The acquisition would complement the Indian drug-major's existing operations in custom-manufacturing, besides catapulting it onto the global stage.

Mumbai , Oct. 30

IN less than a year since its previous acquisition in the UK, the Mumbai-based Nicholas Piramal India Ltd (NPIL) has acquired the UK's Avecia Pharmaceuticals for a consideration of £9.5 million (about Rs 76 crore).

A global custom-manufacturing player, Avecia Pharmaceuticals' focus is on providing custom chemical synthesis and manufacturing services for innovator pharmaceutical and biotechnology companies.

The acquisition would complement the Indian drug-major's existing operations in custom-manufacturing, besides catapulting it onto the global stage, NPIL's Chairman, Mr Ajay Piramal, told Business Line. He expected to get regulatory approvals on the deal in about five weeks.

Elaborating on the cost efficiencies, he said, India provided a low-cost and high-quality base.

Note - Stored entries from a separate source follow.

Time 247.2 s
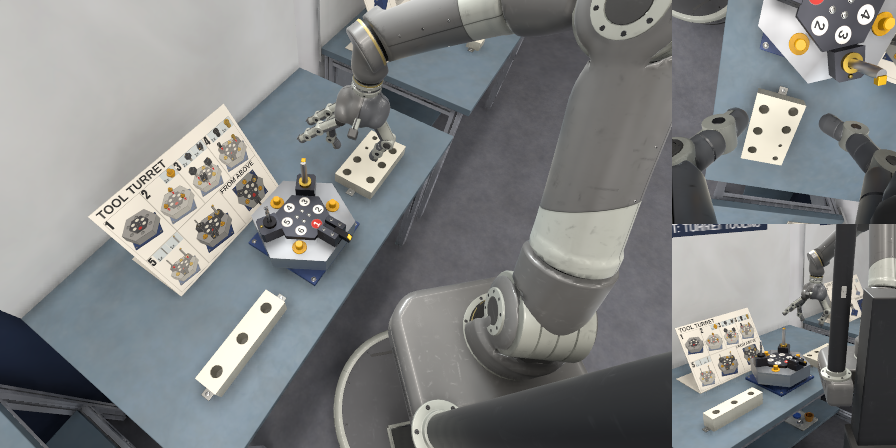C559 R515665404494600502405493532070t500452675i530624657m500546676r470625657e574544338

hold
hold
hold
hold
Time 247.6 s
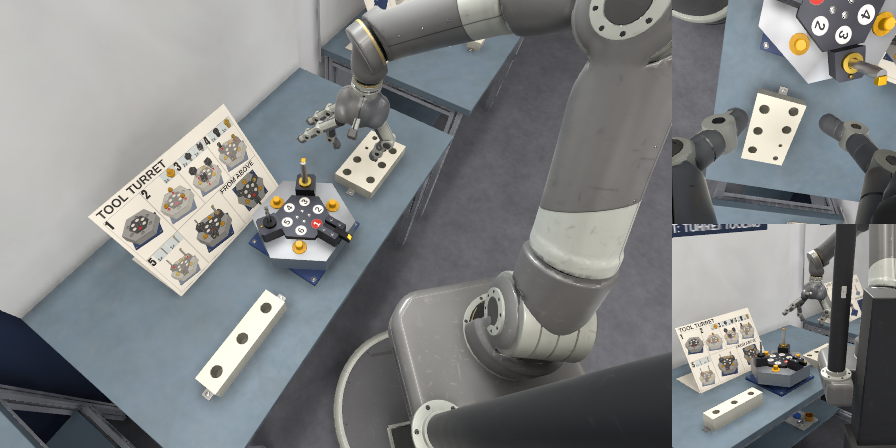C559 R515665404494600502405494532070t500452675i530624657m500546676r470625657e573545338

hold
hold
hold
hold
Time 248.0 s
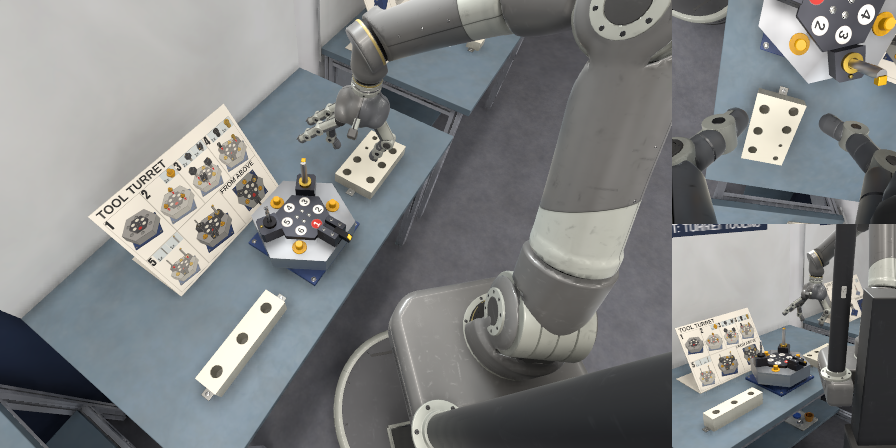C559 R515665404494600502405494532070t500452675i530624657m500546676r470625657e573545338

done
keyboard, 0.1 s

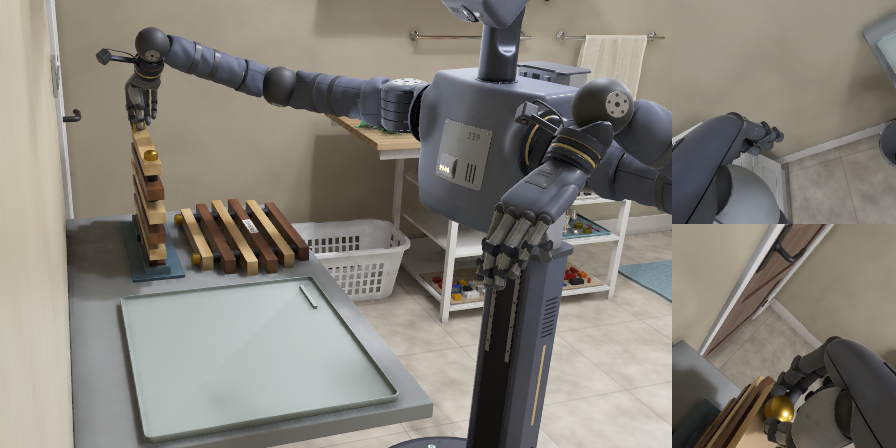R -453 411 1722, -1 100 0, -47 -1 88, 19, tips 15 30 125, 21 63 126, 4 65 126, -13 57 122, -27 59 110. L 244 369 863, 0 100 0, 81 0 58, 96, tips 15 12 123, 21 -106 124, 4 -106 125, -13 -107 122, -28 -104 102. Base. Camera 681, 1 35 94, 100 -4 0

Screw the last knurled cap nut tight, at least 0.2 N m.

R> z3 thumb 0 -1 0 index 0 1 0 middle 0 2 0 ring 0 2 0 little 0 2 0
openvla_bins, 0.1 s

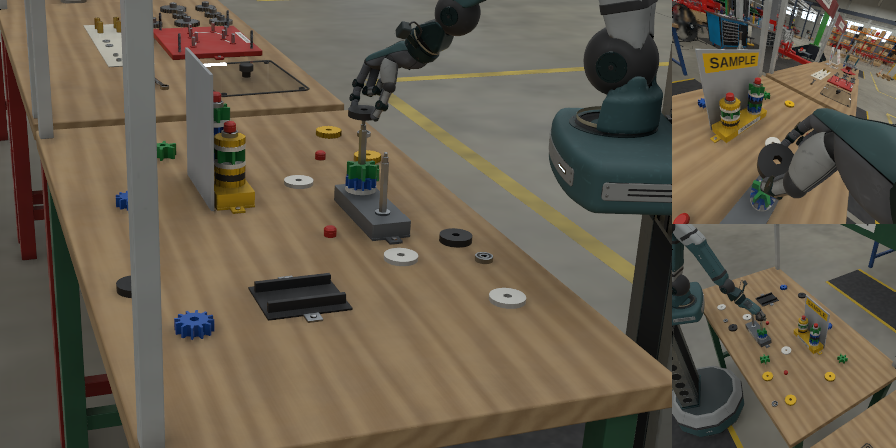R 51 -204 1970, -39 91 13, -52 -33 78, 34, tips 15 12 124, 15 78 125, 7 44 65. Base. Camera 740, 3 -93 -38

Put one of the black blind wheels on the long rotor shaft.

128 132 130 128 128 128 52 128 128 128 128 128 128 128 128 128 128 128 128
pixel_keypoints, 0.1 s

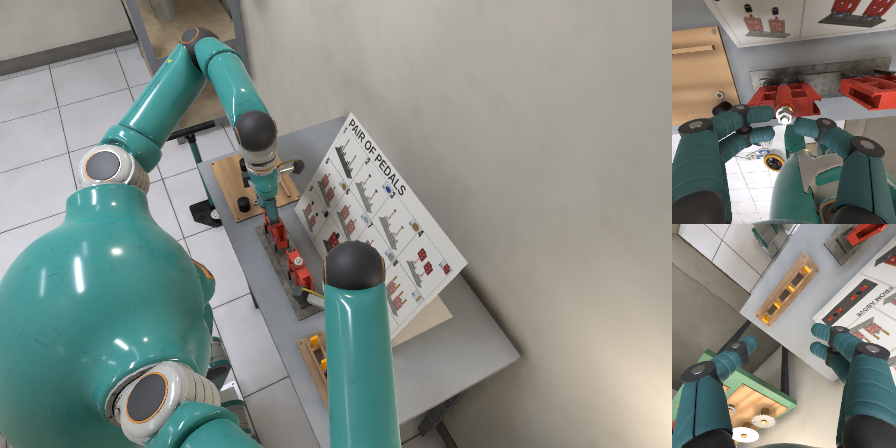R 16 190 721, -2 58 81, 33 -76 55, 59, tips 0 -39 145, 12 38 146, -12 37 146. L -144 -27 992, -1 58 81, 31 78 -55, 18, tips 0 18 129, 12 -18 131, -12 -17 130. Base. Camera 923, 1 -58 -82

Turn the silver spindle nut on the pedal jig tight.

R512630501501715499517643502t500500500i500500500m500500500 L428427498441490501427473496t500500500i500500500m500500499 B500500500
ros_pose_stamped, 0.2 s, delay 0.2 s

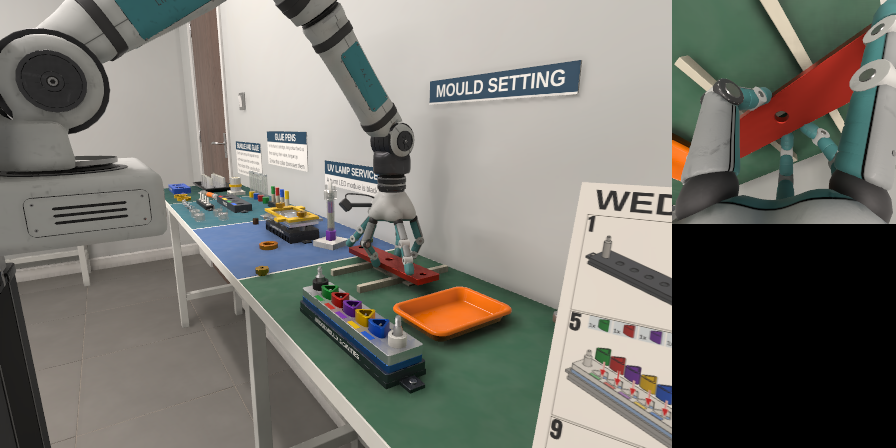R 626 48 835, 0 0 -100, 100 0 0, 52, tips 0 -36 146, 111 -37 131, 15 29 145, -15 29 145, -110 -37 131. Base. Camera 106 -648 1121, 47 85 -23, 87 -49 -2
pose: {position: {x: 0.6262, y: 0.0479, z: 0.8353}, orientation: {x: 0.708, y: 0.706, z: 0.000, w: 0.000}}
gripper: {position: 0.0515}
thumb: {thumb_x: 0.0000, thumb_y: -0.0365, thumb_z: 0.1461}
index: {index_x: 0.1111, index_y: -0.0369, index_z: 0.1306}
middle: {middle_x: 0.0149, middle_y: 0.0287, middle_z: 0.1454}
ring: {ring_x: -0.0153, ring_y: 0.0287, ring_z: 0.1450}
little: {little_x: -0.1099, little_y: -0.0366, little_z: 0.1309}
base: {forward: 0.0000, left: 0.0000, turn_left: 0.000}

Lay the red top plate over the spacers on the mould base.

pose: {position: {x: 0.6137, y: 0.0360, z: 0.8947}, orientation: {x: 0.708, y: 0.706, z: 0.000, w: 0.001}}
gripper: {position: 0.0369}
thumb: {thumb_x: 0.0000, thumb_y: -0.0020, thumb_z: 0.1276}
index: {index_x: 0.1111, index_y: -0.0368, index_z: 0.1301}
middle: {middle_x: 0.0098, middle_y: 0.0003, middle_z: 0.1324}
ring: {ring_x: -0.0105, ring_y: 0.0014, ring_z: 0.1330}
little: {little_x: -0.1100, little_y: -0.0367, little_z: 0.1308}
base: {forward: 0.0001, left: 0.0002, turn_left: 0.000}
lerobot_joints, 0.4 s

The acquisition gave the company access to Avecia's customer-list and new technologies used in the synthesis of products. Besides, it provided physical proximity to the overseas client.

The reconfigured asset-base would include access to leading early phase assets, including nearly 100 early-phase and launched products, a note from the company said.

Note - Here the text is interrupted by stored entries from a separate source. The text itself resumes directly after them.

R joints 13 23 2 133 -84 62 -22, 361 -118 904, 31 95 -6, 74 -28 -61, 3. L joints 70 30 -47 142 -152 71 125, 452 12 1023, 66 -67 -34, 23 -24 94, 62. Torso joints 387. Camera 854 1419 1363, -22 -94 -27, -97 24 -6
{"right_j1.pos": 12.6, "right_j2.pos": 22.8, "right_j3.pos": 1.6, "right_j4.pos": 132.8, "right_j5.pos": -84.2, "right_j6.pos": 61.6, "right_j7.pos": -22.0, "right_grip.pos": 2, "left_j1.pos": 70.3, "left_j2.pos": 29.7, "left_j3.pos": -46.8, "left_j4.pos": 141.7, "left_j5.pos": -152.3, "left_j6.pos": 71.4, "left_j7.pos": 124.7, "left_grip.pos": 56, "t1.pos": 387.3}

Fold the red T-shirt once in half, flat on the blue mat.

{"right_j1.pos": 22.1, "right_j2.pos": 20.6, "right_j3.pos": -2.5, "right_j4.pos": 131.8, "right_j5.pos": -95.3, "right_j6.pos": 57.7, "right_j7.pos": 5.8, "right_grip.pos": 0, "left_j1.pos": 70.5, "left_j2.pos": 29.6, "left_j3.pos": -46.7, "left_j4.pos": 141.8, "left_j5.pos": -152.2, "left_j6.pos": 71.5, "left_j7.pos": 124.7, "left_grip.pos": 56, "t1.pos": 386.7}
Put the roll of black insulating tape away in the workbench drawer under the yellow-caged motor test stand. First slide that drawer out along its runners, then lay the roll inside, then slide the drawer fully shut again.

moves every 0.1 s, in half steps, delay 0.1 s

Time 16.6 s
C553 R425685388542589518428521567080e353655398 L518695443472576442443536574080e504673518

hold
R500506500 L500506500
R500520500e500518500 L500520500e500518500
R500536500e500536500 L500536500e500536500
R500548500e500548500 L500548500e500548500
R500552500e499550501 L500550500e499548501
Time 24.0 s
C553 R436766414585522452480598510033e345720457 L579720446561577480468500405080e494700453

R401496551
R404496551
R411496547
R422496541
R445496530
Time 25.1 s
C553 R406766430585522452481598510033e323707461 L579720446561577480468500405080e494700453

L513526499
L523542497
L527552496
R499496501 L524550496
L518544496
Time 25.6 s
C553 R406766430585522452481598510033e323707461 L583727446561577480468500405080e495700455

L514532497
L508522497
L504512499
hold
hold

About 346 employees also come into the Nicholas Piramal fold with this deal, who would be retained, "as of now," Mr Piramal said.

Avecia Pharmaceuticals is part of the UK-based Avecia Group. Private equity funds managed by Cinven and Investcorp International acquired Avecia Group from AstraZeneca in 1999.

Avecia comprises three business entities: Avecia Pharmaceuticals Ltd (APL) in the UK, Torcan Chemical Ltd in Canada and a 25 per cent ownership of Reaxa Ltd, also in the UK. These companies clocked consolidated sales of £36.1 million in 2004.

In its first quarter of 2005, the company clocked sales of £44.1 million, with an operating loss (from continuing operations and before amortisation of goodwill and restructuring) at £12.3 million.

Explaining why the Avecia Group exited the business, he said, it was important for the group to have an "India-end or a China-end" to be successful. And for this, the company would have to invest in India and that would have been a huge process, he said.

It was advantage Nicholas Piramal, since the company had the same business model. Further, he said, Avecia's customers would feel comfortable with NPIL, as its strategy was to collaborate with multinational companies, protect intellectual property and not compete on products in the US and European markets. (This is contrary to the confrontationist strategies adopted by some Indian companies that challenge product-patents, etc)

In December 2004, Nicholas Piramal had acquired Rhodia's Inhalation Anaesthetics business, but Mr Piramal ruled out any immediate consolidation of the acquired companies in the UK.

Besides, he said, the entire manufacturing operations of the acquired Rhodia business would shift to India by November 2006. The remaining assets would remain with NPIL, he added.